Asian markets down on sagging US tech earnings

A pedestrian gazes at information of Tokyo's Nikkei Stock Average during an afternoon trade session and other global markets in Tokyo.
A pedestrian gazes at information of Tokyo's Nikkei Stock Average during an afternoon trade session and other global markets in Tokyo. PHOTO: EPA

SINGAPORE - Asian markets opened lower following disappointing earnings from American tech giants Amazon and Twitter.

The Straits Times Index was down 0.87 per cent, shedding 29.26 points to 3325.5 at about 11.40am.

The Singapore market sag was in line with other Asian markets.

Sydney fell 1.3 per cent, Hong Kong shed 0.7 per cent while Tokyo was lower by 0.4 per cent.

Dragged down by technology shares, the Nasdaq lost 40 points, or 0.63 per cent.

Twitter shares were hammered after the company reported no gain in its user base in the past quarter, at 328 million monthly active users.

It reported a net loss of US$116 million (S$157.5 million) in the second quarter, slightly wider than its US$107 million loss for the same period last year.
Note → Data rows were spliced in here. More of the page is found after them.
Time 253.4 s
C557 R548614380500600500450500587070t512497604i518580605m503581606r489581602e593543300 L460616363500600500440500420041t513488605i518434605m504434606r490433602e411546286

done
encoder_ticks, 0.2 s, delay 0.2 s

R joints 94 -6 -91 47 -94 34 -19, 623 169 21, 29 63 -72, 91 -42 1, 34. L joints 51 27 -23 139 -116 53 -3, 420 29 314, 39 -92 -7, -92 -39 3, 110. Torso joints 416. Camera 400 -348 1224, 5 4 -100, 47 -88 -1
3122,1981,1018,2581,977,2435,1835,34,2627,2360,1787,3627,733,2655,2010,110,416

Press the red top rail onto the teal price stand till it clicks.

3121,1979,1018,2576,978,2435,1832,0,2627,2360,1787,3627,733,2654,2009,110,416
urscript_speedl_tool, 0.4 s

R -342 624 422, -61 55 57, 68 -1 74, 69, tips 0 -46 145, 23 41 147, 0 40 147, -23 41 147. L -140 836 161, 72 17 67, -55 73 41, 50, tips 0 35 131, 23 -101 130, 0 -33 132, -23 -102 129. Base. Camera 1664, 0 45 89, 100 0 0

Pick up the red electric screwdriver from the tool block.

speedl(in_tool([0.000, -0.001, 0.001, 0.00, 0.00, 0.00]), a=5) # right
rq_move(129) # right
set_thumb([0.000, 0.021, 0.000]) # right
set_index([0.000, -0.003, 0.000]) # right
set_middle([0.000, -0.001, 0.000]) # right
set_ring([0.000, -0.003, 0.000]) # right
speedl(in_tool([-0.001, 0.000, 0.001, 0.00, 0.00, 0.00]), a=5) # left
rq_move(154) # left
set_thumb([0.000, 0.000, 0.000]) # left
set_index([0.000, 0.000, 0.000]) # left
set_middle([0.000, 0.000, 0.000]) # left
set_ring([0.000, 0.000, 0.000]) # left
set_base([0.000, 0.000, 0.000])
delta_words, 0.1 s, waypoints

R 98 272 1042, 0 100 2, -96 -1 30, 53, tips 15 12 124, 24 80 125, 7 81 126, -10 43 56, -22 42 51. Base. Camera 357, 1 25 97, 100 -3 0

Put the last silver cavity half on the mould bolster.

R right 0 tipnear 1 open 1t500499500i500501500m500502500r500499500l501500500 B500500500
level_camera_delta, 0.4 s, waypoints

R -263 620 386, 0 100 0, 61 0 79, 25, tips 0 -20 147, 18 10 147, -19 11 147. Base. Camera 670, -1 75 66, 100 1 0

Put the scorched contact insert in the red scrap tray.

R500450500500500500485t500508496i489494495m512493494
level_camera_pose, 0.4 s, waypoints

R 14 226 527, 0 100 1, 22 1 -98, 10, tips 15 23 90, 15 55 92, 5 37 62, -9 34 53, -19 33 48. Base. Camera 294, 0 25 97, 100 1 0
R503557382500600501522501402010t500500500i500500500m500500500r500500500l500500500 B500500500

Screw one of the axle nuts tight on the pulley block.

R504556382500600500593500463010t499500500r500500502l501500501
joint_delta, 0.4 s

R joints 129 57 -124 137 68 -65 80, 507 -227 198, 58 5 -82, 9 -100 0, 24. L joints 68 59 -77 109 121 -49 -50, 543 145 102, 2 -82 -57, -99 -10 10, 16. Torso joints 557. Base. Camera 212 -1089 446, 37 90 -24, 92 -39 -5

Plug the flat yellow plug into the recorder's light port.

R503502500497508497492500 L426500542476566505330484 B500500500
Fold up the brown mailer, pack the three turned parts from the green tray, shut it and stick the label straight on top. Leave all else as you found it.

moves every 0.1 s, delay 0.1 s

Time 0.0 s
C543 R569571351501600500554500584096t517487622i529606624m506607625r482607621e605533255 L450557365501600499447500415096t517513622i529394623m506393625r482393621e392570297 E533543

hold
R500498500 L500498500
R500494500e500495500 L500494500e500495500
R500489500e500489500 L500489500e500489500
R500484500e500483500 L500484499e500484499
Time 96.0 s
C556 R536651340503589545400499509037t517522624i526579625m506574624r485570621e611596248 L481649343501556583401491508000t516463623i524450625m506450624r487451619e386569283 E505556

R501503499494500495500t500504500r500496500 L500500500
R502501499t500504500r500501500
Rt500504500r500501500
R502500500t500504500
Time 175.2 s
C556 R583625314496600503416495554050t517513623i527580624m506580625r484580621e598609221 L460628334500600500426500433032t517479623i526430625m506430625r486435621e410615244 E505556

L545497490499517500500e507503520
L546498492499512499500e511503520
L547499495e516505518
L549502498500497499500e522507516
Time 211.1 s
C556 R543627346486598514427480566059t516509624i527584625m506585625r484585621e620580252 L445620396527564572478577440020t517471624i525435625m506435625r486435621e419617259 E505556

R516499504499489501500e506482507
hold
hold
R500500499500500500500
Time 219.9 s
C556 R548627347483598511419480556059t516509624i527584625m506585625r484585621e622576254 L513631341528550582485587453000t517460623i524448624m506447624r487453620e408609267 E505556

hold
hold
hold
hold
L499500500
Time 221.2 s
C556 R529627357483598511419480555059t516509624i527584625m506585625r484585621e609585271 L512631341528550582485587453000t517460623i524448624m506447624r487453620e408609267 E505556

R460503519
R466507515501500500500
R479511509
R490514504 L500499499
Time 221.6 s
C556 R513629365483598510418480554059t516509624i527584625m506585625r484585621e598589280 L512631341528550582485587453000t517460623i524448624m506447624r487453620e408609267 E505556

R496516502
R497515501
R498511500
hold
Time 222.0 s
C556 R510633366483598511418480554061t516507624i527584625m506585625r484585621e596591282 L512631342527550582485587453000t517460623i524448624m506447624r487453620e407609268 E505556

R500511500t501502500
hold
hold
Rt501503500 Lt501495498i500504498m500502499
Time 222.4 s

Amazon reported that profit for the second quarter plunged 77 per cent, although its revenue grew 25 per cent from last year to US$38 billion.

The company attributed the fall to spending for the long-term future, which would include infrastructure and warehouse investments.

The world's largest online retailer has been expanding rapidly into new shopping categories and countries, including Singapore.

On Thursday, it announced its two-hour delivery service Prime Now in Singapore, as part of its expansion into South-east Asia.

In Singapore, among the market movers were Singapore Airlines and the local banks.

The airline company reported a return to profit this quarter after a surprise loss in the previous quarter. It rose 1.18 per cent, or 12 cents, to S$10.27.

While UOB grew its second quarter net-profit by 5.5 per cent, its shares were down in the morning by 2.28 per cent to S$24.04. DBS shares also edged downwards by 2.34 per cent to S$21.73.

CMC Markets analyst Margaret Yang said that investors were watching for the United States' GDP figures on Friday evening.

"The US dollar index rebounded last night as the euro retraced from its three-year high due to profit-taking activities. If tonight's GDP data shows strength in the US economy, the dollar could be supported, and set for a rebound," she said.